Attorneys at Williams Parker, one of the most established firms in Sarasota, have long wanted to go global.
The firm, Chief Operating Officer Brad Robbins says, sought to follow clients who required counsel on specific legal needs in a foreign land, from protecting patents to opening factories. But launching an office in a foreign country is a cost-prohibitive venture loaded with risks and challenges, especially for a medium-size firm in a small town.
Williams Parker, a firm with 44 attorneys founded in 1925, is the first and only Florida firm in the alliance. “This has been an something we always wanted to do,” says Robbins. “It's democratized the global opportunity. This is the new model for global law.”

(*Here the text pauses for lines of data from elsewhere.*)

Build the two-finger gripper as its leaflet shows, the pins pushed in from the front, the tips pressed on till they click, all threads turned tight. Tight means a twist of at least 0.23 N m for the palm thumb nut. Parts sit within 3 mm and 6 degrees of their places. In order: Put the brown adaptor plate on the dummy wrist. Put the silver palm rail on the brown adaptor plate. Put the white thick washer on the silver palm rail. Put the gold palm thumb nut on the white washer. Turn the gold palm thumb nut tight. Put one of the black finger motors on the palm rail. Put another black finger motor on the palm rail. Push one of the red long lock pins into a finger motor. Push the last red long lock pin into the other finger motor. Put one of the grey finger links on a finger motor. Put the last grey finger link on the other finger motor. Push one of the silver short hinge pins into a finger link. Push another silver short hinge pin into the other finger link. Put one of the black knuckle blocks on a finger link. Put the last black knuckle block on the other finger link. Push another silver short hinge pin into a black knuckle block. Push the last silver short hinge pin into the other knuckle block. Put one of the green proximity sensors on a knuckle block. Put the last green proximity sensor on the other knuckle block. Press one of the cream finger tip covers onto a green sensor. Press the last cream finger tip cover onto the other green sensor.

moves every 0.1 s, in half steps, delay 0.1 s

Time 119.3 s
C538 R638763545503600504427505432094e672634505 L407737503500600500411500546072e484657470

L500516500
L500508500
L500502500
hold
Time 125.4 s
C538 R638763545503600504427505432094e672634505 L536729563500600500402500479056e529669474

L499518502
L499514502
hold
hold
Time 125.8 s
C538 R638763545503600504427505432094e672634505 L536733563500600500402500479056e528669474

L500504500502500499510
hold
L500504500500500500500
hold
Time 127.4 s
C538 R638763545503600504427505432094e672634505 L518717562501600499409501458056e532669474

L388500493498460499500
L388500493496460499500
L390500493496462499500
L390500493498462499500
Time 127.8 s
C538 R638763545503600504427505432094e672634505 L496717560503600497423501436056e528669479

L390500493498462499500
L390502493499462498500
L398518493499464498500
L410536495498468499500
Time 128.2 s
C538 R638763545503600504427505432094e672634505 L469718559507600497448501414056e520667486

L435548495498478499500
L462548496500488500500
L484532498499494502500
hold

The traditional model is to build a big firm in the U.S., usually to more than 1,000 attorneys, and go after work abroad in emerging markets such as China and Brazil. That approach, however, is a tough sell for law firms these days, considering how much the recession dented the law services industry. Plus, it's difficult to maintain quality of legal counsel spread across international boundaries.
That makes the International Alliance, and similar groups like it, all the more appealing to Robbins and his colleagues. The firm has used the group to help clients with interests everywhere from France to China. More specifically, Williams Parker, through the alliance, has helped one client expand a back-office support center in Mumbai; helped another client establish a joint-venture manufacturing operation in Mexico; and referred a third client to an attorney who could offer quick legal advice on an employment issue in Germany.
“The business world is getting more global, and people are doing work all over,” says Michael Wilson, a tax attorney with Williams Parker. “The alliance is our tool to help clients flourish in a hot, flat and crowded world.”
Williams Parker also says alliance membership recently helped it win a major new account, of a multinational company with a Florida headquarters.
Carol Myers, an attorney with the firm who specializes in benefits law, spearheaded that victory. The company approached her recently to bid on some benefits consulting. She prepared a bid, and added that Williams Parker, through the alliance, could help the company with its myriad issues in the 20 other countries in which it does business. The firm won the business, says Robbins, over some much larger competition.
“We were able to show them our broad capacity,” says Myers, previously an attorney at Holland & Knight, a global giant with more than 1,000 lawyers spread through 18 offices. “I didn't have any international contacts on my own.”
Williams Parker has further utilized the alliance to broaden its network of U.S.-based attorneys with which it works. It connected with a Michigan-based firm, for example, that has a staff attorney who is an expert in health and welfare benefits law — a niche even narrower than Myers' specialty. Myers has since created a working group with that firm. “We don't have competition among members,” says Robbins, “so we are much more willing to share information.”